Guide To Recovery After Spaying/Neutering Your Dog

Spaying or neutering your dog is one of the best steps you can take for their overall health. Having your dog undergo this procedure not only helps prevent troublesome behavior like marking in the house, but also reduces the risk of certain cancers. After your dog has had the surgery, though, it's important to make sure they have a chance to recover well so they can get back to living an active life as soon as possible. The recovery process from being spayed or neutered does require a fair amount of care on behalf of the owner.

Make Sure Your Dog Can't Lick The Incision


Although it may seem easier said than done, it is very important to make sure your dog can't lick the incision. Keeping the incision area clean is essential for better healing and preventing the risk of infection. It is also important to reduce the risk of your dog accidentally pulling out the stitches. Both of these situations can result in an unexpected, costly visit to the vet. An Elizabethan collar or 'cone' can prevent access to the incision. Although wearing one of these collars might take a little bit of time for your dog to adjust to, they will help prevent harm to the area in the long run.

Keep Your Dog Inside


Even though your dog will still need to go outside for bathroom breaks while recovering from being spayed or neutered, these outside trips need to be supervised. A dog recovering from surgery can still irritate the incision or get the area dirty out in the yard. If at all possible, your dog should go outside leashed during the recovery process. Otherwise, your dog should be in the house, especially if nobody is at home to provide supervision. Any dog can get into too much trouble outside when left to their own devices, including escaping from the yard or getting injured, which makes staying indoors all the more important.

Keep Your Dog Away From Other Animals


Deciding to keep your dog away from other animals after they are spayed or neutered is always a good idea. Other pets might decide to initiate play, which can get the stitches pulled out or otherwise cause irritation.

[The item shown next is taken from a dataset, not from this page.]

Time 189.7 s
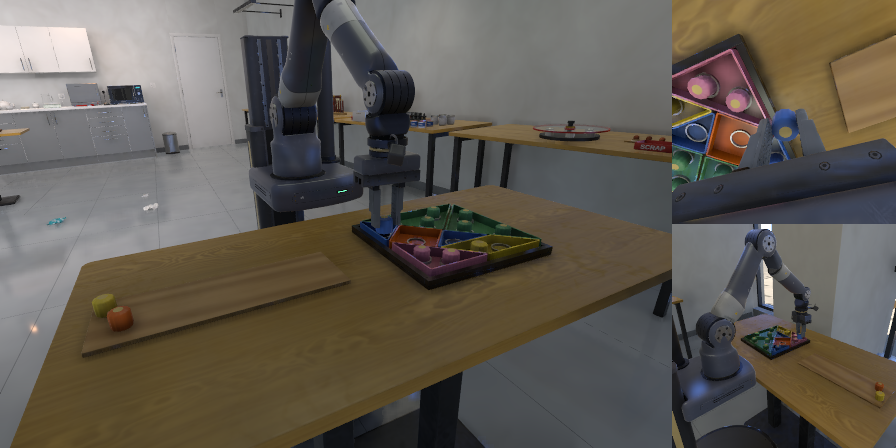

Recently-spayed females who were pregnant or in heat at the time of their surgery should stay away from intact males in particular. Owners need to keep females separated from intact males in these circumstances because the males could still try to mate, resulting in injury to the females. Interactions involving a recently-altered pet and other pets in the household should include supervision and involve the recovering pet being confined to a crate or carrier. After the incision has healed, the pets can interact with each other as usual.

Avoid Excessive Activity


It's important for any dog recovering from being spayed or neutered to avoid excessive activity for a week after the surgery. Too much activity increases the risk of the sutures opening up and causing an infection or injury to the site, which poses a serious health risk. Dogs should have a crate or a quiet room they can rest in just after the surgery, as well as at night or any other time their owner cannot provide proper supervision. A dog recovering from this kind of surgery can take part in quiet activities, such as walks. Playing with other pets should wait until at least a week after the procedure to avoid any problems.

Notify Vet Of Side Effects Promptly


It's important to notify your vet of side effects promptly to prevent these issues from worsening, as well as provide relief for your dog. Although some discomfort is to be expected, serious problems require attention. Reasons to contact a vet promptly include the incision opening up for any reason, or if discharge, redness, and swelling are present, as all could indicate an infection risk. It is also important to contact a veterinarian if a digestive issue like diarrhea, vomiting, or decreased appetite occurs. Lethargy is another possible symptom of concern that should receive attention from a veterinarian, as it may indicate a more serious issue.